The industries most affected by hurricanes focus more closely on the short-term forecasting of individual storms, an endeavor with much higher accuracy.

"The insurance industry is always interested to hear the long-range hurricane predictions, but they don't directly influence what companies do," says Loretta L. Worters, a spokeswoman for the Insurance Information Institute. More important is whether the storms hit U.S. soil, she says.

Forecasters say their task is complicated by the subjectivity involved in determining which storms are named, a reflection of intensity and greater likelihood they'll make landfall. The National Hurricane Center, an arm of the National Oceanic and Atmospheric Administration, decides when to append a name. "I don't understand why some storms are getting named and others are not getting named," Dr. Bastardi says.

Perhaps one to two additional storms are being named each year than would have been a few decades ago, thanks to improvements in technology and climate science, according to Christopher Landsea of the hurricane center. To some climatologists, the naming standards have gotten too lax. NOAA named 13 storms in 2007, prompting a press release from the Weather Research Center in Houston saying its forecast of seven named storms was dead-on -- after subtracting the six storms it deemed unworthy of naming, because they only briefly featured the levels of wind and pressure characteristic of tropical storms.

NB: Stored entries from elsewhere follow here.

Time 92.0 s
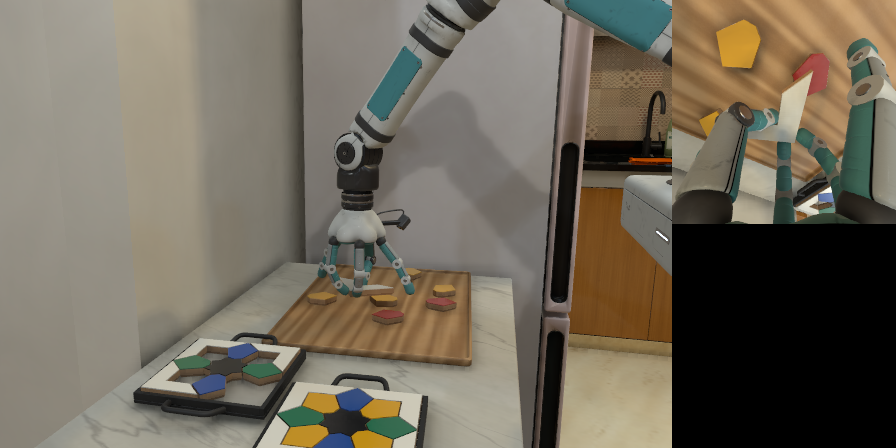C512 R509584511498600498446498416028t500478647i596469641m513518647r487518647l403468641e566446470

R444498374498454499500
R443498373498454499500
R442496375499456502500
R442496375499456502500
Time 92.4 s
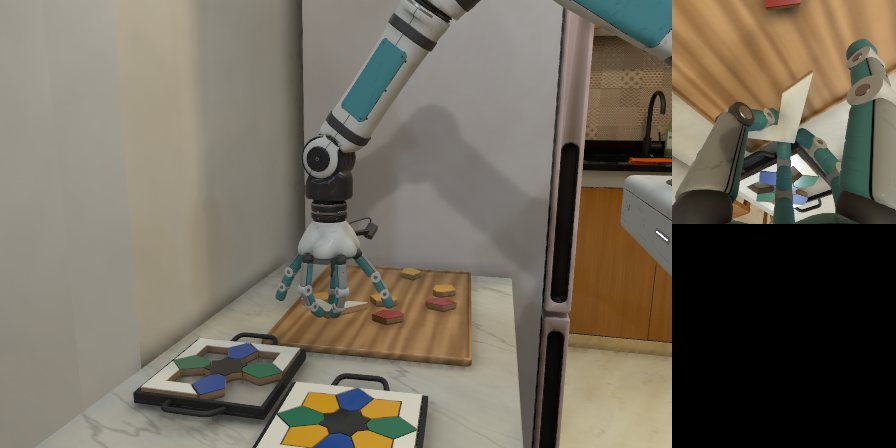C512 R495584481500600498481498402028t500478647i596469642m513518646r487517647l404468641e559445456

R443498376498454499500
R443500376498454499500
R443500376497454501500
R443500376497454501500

Several forecasters question NOAA's dual role as forecaster, through its Climate Prediction Center, and as forecast arbiter, via the National Hurricane Center. The concern is that those scientists deciding whether to name storms late in the season might feel pressure to base their decision in part on how it would reflect on their colleagues' predicted counts. "In some sense, they hold the cards," James Elsner, a professor of geography at Florida State University, says of NOAA scientists.

Gerry Bell, NOAA's lead seasonal hurricane forecaster, says, "There is absolutely no conflict," pointing to the separation between the two arms of the government agency that forecast storms and name storms.

Climatologists are making a new forecast -- this time about their ability to get predictions right. "It's inevitable, with increasing computing power and an increase in the understanding of the dynamics of El Niño, that skill will climb in the long term," says Adam Lea, who works on forecasts from University College London's Hazard Research Centre. "We will get better."